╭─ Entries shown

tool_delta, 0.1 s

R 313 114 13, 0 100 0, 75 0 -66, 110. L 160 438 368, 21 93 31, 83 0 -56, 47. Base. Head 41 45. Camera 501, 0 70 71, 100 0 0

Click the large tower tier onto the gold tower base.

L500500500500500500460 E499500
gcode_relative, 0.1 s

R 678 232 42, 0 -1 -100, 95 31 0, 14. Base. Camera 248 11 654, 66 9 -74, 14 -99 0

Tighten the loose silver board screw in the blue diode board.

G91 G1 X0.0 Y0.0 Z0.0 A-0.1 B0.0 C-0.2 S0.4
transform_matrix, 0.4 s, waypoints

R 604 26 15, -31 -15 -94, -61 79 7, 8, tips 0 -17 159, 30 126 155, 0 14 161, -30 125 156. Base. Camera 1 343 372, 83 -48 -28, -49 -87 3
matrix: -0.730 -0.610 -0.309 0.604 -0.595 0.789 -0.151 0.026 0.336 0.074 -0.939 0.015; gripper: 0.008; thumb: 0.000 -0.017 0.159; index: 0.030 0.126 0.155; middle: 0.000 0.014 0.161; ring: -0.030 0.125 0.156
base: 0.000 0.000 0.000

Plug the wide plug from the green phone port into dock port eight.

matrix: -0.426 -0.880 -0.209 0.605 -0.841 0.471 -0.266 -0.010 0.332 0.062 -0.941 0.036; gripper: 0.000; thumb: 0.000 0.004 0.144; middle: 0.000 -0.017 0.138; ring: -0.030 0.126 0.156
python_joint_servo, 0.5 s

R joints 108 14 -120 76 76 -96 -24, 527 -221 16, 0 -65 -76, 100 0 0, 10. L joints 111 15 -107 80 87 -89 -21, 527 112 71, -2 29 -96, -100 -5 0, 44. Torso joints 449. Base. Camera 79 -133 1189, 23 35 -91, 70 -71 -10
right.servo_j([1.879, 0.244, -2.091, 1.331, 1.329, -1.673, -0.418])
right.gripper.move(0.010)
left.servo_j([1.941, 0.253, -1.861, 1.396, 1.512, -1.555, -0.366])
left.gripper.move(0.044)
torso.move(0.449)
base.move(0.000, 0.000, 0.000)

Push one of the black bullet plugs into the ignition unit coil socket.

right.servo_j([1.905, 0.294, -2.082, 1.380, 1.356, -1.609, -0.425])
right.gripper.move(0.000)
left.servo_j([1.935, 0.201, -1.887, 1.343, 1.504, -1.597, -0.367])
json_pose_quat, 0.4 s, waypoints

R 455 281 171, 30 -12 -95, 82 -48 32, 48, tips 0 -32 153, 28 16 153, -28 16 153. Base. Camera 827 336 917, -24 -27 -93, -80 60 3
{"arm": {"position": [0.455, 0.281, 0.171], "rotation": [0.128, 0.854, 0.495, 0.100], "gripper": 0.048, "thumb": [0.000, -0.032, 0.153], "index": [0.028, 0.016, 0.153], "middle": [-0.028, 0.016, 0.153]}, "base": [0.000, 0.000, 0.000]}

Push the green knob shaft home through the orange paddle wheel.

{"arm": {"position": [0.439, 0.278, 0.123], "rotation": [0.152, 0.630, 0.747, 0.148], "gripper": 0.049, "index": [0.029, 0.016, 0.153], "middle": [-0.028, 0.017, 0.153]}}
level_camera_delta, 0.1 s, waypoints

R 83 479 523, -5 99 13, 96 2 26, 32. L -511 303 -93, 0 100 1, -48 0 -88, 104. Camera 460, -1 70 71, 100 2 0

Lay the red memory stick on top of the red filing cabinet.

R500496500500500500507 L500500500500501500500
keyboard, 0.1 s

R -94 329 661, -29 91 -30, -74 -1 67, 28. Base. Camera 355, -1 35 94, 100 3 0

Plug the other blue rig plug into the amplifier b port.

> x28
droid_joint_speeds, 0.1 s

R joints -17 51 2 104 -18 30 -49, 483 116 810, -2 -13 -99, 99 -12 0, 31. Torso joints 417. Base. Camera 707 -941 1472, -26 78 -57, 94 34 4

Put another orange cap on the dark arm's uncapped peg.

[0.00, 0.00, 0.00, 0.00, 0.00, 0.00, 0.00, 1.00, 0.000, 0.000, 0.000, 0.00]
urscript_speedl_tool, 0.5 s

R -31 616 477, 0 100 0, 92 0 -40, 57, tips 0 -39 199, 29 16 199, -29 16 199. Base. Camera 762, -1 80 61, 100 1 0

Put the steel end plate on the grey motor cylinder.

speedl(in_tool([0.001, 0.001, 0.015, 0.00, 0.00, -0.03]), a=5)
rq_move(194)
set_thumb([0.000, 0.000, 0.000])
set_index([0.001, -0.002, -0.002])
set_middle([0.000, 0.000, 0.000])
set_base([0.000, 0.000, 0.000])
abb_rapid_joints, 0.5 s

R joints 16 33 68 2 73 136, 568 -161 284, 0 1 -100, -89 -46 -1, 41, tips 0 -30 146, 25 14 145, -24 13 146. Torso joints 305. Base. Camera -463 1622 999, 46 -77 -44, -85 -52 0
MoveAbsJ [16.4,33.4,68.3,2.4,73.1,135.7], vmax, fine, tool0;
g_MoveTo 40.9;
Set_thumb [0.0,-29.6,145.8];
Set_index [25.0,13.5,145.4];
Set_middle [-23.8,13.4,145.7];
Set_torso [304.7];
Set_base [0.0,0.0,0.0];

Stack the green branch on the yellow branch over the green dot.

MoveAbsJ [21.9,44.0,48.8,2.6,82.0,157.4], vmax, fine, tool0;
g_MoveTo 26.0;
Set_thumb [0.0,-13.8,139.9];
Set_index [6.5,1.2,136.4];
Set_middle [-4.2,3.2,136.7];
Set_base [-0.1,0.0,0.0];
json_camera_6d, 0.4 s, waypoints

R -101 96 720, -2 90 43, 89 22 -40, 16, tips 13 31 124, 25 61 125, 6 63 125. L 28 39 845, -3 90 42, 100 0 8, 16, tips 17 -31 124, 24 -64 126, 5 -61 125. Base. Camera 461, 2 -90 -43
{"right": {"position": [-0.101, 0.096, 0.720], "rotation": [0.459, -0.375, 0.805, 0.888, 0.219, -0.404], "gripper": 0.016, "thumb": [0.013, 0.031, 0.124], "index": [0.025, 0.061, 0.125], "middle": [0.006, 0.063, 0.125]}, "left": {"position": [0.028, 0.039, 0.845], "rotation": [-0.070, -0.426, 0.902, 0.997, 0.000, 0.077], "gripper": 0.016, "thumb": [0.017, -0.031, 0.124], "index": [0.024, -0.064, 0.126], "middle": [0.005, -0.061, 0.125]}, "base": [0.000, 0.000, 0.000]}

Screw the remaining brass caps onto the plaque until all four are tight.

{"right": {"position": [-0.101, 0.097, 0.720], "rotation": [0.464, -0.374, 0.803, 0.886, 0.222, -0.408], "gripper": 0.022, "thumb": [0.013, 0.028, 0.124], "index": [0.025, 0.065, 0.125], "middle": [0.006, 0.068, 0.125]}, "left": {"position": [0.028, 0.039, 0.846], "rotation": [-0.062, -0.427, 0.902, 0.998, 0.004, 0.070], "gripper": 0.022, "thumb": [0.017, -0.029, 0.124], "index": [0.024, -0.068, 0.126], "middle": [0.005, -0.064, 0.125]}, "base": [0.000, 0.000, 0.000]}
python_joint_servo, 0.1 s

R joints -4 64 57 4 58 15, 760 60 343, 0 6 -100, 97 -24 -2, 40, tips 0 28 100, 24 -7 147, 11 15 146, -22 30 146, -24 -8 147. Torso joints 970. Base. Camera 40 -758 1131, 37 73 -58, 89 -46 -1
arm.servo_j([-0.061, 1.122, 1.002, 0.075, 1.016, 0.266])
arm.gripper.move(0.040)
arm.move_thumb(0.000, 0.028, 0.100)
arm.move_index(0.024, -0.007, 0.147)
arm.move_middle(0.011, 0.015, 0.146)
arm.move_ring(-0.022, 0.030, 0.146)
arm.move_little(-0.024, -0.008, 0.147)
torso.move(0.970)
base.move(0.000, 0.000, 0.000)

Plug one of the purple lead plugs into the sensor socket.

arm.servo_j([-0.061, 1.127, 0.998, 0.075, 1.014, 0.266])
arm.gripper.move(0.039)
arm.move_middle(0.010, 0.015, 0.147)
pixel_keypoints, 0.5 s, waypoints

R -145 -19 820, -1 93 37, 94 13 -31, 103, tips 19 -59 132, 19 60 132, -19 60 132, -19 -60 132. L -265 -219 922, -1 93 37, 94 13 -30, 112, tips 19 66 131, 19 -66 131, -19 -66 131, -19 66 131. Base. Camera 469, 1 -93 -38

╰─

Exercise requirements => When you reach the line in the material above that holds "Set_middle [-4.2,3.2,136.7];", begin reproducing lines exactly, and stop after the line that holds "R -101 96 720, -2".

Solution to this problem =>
Set_middle [-4.2,3.2,136.7];
Set_base [-0.1,0.0,0.0];
json_camera_6d, 0.4 s, waypoints

R -101 96 720, -2 90 43, 89 22 -40, 16, tips 13 31 124, 25 61 125, 6 63 125. L 28 39 845, -3 90 42, 100 0 8, 16, tips 17 -31 124, 24 -64 126, 5 -61 125. Base. Camera 461, 2 -90 -43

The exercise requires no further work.